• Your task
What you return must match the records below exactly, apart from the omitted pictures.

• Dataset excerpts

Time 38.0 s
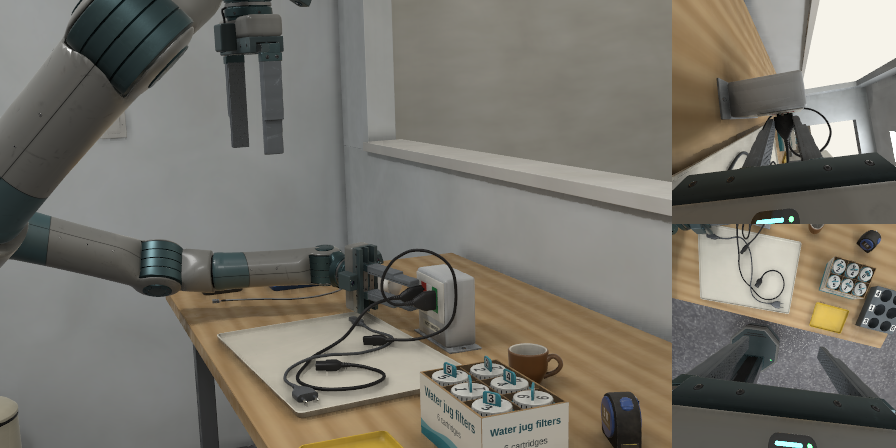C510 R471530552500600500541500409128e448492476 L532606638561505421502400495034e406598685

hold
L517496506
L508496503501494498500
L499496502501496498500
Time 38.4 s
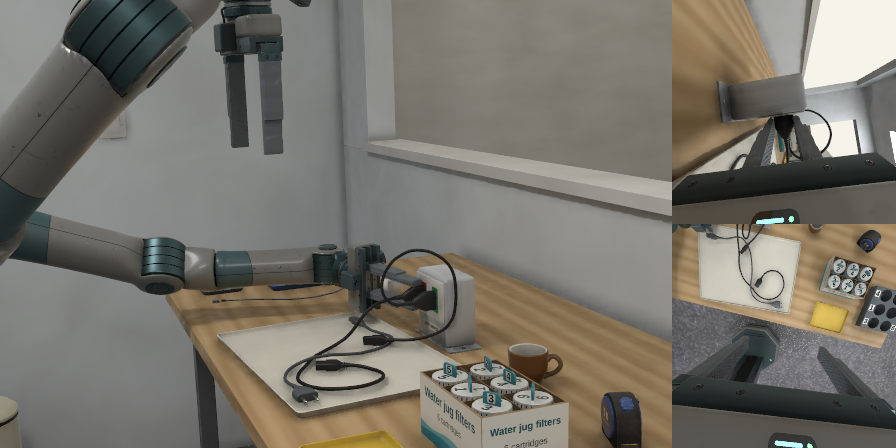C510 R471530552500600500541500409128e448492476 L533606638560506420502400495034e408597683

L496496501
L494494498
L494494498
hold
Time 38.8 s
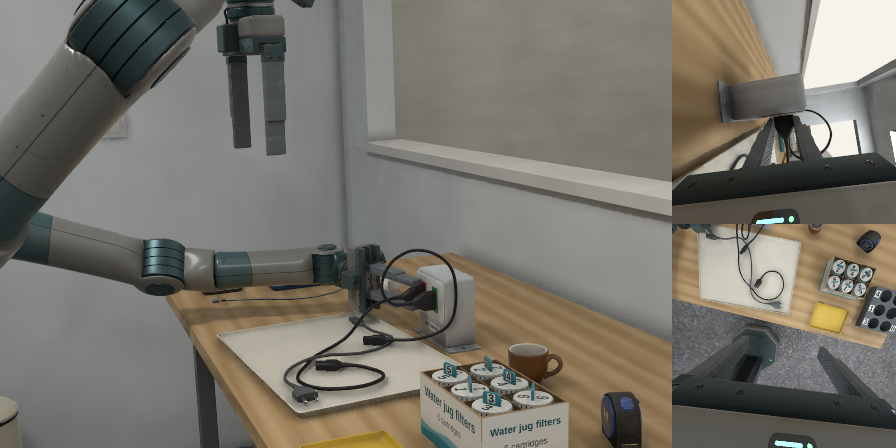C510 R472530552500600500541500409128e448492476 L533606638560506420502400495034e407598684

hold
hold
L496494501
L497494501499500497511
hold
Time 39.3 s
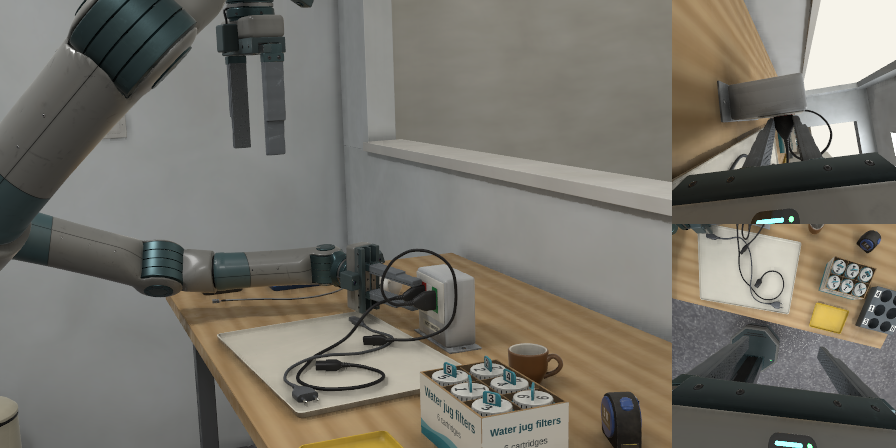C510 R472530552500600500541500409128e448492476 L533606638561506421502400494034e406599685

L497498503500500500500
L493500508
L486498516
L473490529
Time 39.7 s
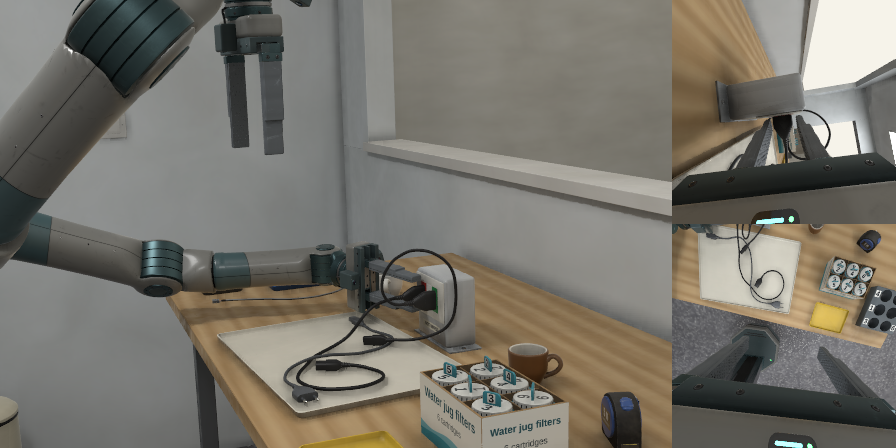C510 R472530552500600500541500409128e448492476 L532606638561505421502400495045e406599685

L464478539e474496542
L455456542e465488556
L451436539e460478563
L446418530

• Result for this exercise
Time 38.0 s
C510 R471530552500600500541500409128e448492476 L532606638561505421502400495034e406598685

hold
L517496506
L508496503501494498500
L499496502501496498500
Time 38.4 s
C510 R471530552500600500541500409128e448492476 L533606638560506420502400495034e408597683

L496496501
L494494498
L494494498
hold
Time 38.8 s
C510 R472530552500600500541500409128e448492476 L533606638560506420502400495034e407598684

hold
hold
L496494501
L497494501499500497511
hold
Time 39.3 s
C510 R472530552500600500541500409128e448492476 L533606638561506421502400494034e406599685

L497498503500500500500
L493500508
L486498516
L473490529
Time 39.7 s
C510 R472530552500600500541500409128e448492476 L532606638561505421502400495045e406599685

L464478539e474496542
L455456542e465488556
L451436539e460478563
L446418530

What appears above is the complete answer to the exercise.